▲ | abelanger a day ago | |||||||
I'm not sure of the exact threshold, but the pathological case seemed to be (1) many tasks in the backlog, (2) many workers, (3) workers long-polling the task tables at approximately the same time. This would consistently lead to very high spikes in CPU and result in a runaway deterioration on the database, since high CPU leads to slower queries and more contention, which leads to higher connection overhead, which leads to higher CPU, and so on. There are a few threads online which documented very similar behavior, for example: https://postgrespro.com/list/thread-id/2505440. Those other points are mostly unrelated to the core queue, and more related to helper tables for monitoring, tracking task statuses, etc. But it was important to optimize these tables because unrelated spikes on other tables in the database could start getting us into a deteriorated state as well.
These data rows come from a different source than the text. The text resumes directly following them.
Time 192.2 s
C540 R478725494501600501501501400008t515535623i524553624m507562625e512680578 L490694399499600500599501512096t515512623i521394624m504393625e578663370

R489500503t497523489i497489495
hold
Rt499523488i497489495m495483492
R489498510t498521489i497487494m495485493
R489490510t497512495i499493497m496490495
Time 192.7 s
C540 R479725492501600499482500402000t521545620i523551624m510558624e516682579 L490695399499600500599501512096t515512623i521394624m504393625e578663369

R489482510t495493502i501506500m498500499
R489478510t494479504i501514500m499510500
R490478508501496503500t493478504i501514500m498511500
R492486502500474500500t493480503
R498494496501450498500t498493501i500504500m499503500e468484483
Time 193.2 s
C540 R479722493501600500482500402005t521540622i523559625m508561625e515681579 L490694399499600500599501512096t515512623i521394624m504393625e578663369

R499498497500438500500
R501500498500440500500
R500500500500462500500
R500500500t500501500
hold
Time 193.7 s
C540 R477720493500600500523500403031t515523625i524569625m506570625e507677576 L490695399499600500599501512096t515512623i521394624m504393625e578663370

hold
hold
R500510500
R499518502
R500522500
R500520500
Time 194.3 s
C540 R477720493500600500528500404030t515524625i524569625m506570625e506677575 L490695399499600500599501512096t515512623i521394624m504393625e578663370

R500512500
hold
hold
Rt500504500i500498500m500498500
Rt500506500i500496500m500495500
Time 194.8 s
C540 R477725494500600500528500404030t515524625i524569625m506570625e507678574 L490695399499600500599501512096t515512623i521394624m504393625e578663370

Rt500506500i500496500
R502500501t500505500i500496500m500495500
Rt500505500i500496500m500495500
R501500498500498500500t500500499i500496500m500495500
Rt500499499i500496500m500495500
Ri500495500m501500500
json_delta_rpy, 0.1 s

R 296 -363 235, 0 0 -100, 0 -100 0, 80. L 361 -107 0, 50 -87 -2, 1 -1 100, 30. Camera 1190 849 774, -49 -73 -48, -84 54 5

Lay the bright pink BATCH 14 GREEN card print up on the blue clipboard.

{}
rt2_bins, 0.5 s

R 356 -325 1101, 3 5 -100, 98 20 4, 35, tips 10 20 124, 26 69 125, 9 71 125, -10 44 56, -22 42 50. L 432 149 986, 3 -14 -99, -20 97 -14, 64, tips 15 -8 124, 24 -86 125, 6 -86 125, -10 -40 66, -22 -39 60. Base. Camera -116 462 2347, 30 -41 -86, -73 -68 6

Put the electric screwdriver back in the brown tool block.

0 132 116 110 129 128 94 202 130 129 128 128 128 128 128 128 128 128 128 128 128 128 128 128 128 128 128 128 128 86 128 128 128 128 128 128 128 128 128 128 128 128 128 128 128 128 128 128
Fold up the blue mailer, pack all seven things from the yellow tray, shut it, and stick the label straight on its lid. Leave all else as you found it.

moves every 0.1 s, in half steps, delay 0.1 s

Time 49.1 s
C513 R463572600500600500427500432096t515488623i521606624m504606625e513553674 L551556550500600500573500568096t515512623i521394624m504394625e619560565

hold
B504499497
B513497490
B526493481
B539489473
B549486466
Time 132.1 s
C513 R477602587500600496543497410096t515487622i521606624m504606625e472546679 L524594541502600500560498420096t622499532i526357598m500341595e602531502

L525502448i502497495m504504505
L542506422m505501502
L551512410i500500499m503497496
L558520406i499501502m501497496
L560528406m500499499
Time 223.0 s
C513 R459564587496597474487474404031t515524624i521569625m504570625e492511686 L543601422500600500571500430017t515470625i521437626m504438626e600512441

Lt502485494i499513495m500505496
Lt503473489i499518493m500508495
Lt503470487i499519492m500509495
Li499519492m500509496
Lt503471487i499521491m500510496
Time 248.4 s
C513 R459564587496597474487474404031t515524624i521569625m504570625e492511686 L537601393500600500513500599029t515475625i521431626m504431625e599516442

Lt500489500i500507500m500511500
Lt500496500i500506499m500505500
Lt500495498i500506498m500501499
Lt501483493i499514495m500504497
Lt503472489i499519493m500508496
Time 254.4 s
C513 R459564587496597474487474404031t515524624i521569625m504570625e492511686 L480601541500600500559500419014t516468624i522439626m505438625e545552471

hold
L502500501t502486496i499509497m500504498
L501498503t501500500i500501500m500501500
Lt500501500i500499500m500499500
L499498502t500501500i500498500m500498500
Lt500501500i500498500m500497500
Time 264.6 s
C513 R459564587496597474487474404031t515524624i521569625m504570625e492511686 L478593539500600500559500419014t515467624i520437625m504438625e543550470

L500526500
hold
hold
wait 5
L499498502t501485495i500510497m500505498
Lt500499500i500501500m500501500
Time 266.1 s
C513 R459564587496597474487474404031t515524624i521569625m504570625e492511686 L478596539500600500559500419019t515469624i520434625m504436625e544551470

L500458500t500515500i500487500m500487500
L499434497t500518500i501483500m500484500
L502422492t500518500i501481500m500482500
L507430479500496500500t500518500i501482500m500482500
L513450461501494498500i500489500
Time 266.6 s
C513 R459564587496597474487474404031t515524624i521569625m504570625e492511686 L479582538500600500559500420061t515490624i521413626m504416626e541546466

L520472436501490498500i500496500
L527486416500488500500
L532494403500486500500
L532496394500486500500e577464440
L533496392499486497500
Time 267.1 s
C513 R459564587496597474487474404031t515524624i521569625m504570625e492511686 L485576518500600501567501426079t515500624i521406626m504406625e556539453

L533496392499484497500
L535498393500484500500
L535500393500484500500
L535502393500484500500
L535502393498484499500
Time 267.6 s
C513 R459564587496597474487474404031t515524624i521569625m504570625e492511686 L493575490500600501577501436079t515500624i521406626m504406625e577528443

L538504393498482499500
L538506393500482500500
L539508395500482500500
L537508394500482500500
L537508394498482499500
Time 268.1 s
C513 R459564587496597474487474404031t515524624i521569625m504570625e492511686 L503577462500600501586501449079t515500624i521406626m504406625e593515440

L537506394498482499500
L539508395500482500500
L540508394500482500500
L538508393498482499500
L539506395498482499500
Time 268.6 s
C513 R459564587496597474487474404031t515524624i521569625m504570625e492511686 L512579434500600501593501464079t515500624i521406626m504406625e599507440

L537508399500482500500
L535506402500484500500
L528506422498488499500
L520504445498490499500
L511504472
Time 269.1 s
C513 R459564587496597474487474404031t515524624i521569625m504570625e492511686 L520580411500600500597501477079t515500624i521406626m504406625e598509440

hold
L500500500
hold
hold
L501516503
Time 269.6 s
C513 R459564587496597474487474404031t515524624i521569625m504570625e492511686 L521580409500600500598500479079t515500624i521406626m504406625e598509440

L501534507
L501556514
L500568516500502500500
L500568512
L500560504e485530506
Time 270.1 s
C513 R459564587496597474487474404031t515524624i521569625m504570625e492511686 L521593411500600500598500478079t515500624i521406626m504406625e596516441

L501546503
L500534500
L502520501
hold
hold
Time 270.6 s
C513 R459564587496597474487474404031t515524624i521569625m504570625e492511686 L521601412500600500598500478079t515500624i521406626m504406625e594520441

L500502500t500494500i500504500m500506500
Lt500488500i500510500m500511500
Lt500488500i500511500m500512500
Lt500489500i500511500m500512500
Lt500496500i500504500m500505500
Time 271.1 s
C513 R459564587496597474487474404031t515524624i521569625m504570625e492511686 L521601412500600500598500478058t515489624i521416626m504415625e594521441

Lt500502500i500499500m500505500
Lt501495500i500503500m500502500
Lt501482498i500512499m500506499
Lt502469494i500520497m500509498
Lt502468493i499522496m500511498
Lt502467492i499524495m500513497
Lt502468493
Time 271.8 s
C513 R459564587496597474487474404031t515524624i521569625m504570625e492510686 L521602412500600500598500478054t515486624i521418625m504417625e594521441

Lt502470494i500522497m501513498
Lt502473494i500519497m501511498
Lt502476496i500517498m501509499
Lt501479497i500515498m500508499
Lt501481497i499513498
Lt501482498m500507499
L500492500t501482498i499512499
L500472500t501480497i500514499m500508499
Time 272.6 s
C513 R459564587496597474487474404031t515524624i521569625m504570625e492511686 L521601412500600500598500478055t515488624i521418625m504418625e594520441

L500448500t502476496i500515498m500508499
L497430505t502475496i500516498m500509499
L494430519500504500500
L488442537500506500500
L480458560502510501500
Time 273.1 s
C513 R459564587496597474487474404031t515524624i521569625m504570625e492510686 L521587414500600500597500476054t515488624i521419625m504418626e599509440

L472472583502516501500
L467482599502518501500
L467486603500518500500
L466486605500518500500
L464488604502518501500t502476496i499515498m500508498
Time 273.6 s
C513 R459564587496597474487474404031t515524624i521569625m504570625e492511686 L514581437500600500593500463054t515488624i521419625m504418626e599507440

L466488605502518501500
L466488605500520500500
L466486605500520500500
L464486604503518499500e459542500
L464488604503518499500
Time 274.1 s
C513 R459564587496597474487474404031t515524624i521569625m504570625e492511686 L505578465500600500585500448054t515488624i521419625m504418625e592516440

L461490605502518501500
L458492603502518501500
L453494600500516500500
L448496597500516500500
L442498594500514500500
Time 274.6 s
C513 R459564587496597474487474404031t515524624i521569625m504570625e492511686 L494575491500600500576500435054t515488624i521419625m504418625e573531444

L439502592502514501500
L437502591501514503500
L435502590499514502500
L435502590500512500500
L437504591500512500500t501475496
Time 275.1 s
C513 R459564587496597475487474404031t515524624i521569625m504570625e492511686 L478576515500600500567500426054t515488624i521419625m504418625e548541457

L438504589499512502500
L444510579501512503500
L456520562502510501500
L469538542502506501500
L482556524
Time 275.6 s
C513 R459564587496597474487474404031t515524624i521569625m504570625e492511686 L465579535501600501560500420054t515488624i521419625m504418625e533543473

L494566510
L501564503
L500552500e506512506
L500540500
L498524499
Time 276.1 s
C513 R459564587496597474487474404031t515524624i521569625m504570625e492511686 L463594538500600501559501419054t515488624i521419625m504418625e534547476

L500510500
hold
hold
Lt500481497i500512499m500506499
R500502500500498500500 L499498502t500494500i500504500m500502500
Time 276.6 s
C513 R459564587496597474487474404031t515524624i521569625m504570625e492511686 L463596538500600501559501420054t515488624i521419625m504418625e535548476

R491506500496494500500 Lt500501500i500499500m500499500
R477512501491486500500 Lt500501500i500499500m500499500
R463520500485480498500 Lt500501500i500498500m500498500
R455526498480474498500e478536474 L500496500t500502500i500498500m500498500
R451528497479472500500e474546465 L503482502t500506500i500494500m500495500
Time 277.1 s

To be more specific about the solutions here: > buffered reads and writes To run a task through the system, we need to write the task itself, write the instance of that retry of the count to the queue, write an event that the task has been queued, started, completed | failed, etc. Generally one task will correspond to many writes along the way, not all of which need to be extremely latency sensitive. So we started buffering items coming from our internal queues and flushing them once every 10ms, which helped considerably. > switching all high-volume tables to use identity columns We originally had combined some of our workflow tables with our monitoring tables -- this table was called `WorkflowRun` and it was used for both concurrency queues and queried when serving the API. This table used a UUID as the primary key, because we wanted UUIDs over the API instead of auto-incrementing IDs. The UUIDs caused some headaches down the line when trying to delete batches of data and prevent index bloat. | ||||||||
▲ | chaz6 9 hours ago | parent | next [-] | |||||||
Out of interest, did you try changing the value of commit_delay? This parameter allows multiple transactions to be written together under heavy load. | ||||||||
| ||||||||
▲ | diarrhea 18 hours ago | parent | prev [-] | |||||||
Thank you! Very insightful, especially the forum link and the observation around UUIDs bloating indexes. |